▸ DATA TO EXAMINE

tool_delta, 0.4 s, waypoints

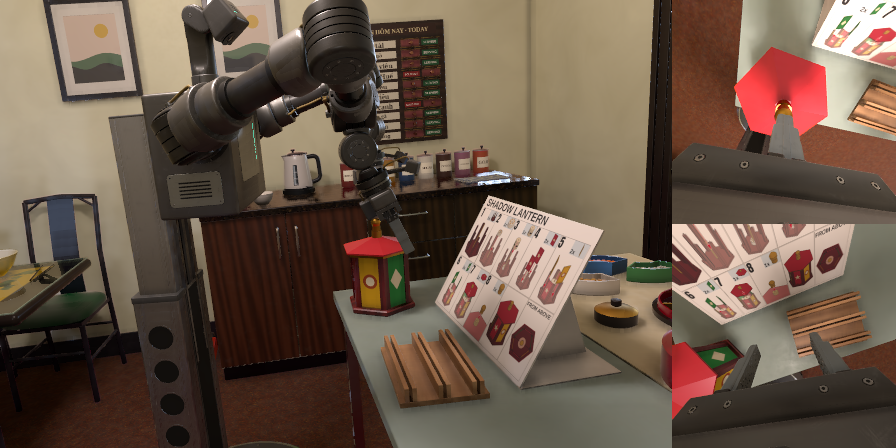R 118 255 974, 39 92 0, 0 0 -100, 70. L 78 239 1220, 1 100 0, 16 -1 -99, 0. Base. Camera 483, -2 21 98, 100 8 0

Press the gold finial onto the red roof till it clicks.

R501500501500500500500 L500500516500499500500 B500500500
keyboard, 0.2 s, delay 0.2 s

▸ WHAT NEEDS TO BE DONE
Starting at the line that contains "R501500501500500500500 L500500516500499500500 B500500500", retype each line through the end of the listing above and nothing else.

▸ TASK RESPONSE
R501500501500500500500 L500500516500499500500 B500500500
keyboard, 0.2 s, delay 0.2 s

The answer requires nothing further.